Written in 1972 by St. Abba Justin Popovich, edited by Bishop Athanasius Yevtich, translated from Serbian by Aleksandra Stojanovich, and proofread by Fr Miroljub Ruzich

Abba Justin’s manuscript legacy (on which Bishop Athanasius have been working for a couple of years preparing an edition of The Complete Works ), also includes a parcel of sheets/small sheets of paper (in the 1/4 A4 size) with the notes on Ecumenism (written in pencil and dating from the period when he was working on his book “The Orthodox Church and Ecumenism”; there are also references to the writings of St. Bishop Nikolai [Velimirovich], short excerpts copied from his Sermons, some of which were quoted in the book).

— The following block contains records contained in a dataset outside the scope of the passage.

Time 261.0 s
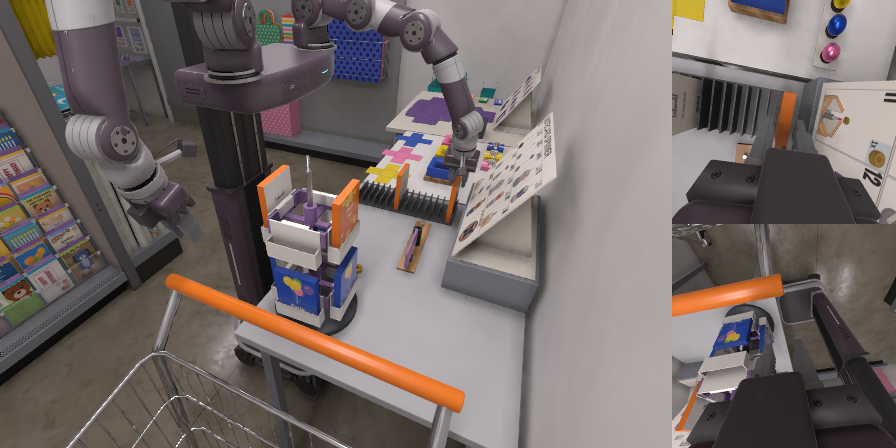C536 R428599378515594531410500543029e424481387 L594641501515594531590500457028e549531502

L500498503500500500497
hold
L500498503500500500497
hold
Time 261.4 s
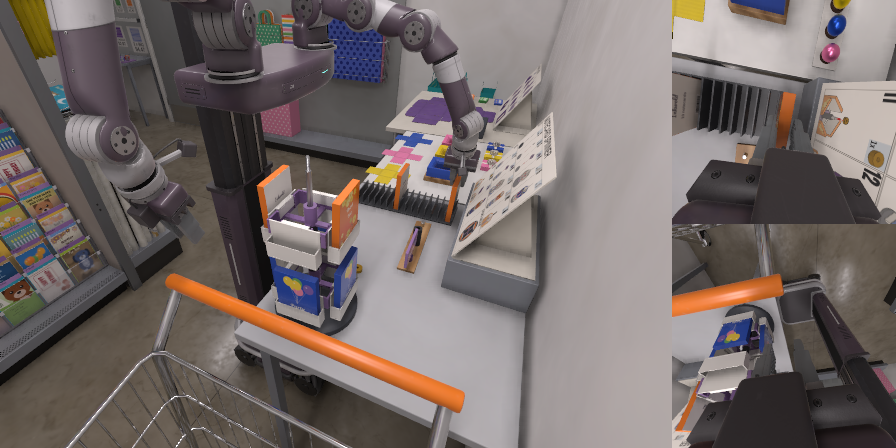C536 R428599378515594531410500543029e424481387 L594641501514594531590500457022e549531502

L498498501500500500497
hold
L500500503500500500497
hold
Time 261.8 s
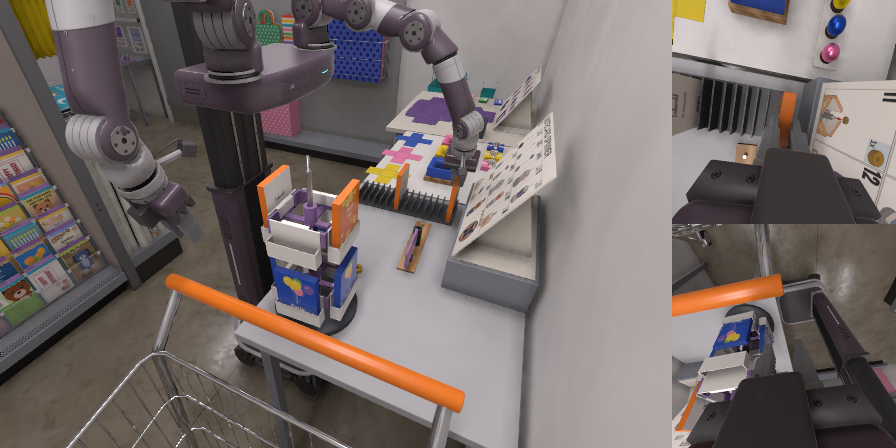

The editor presents the Notes authentically, as he has found them in the manuscripts (his words inserted in the text, as clarification, are put between the slashes /…/; all the footnotes are ours).—In the appendix are present the facsimiles of the majority of Abba’s Notes which were supposed to be included in his book On Ecumenism (written in haste then, but now significantly supplemented with these Notes. The Notes make evident the full extent of Justin’s profundity as a theologian and ecclesiologist of the authentic Orthodoxy).—The real Justin is present in these Notes: by his original language, style, literature, polemics, philosophy, theology, and above all by his confession of the God-man Christ and His Church. He confesses his faith, tradition, experience and his perspective on man, on the world and on Europe—invariably in the Church and from the Church, in the God-man Christ and from Him, just as he did in all of his writings and in his entire life and theologizing.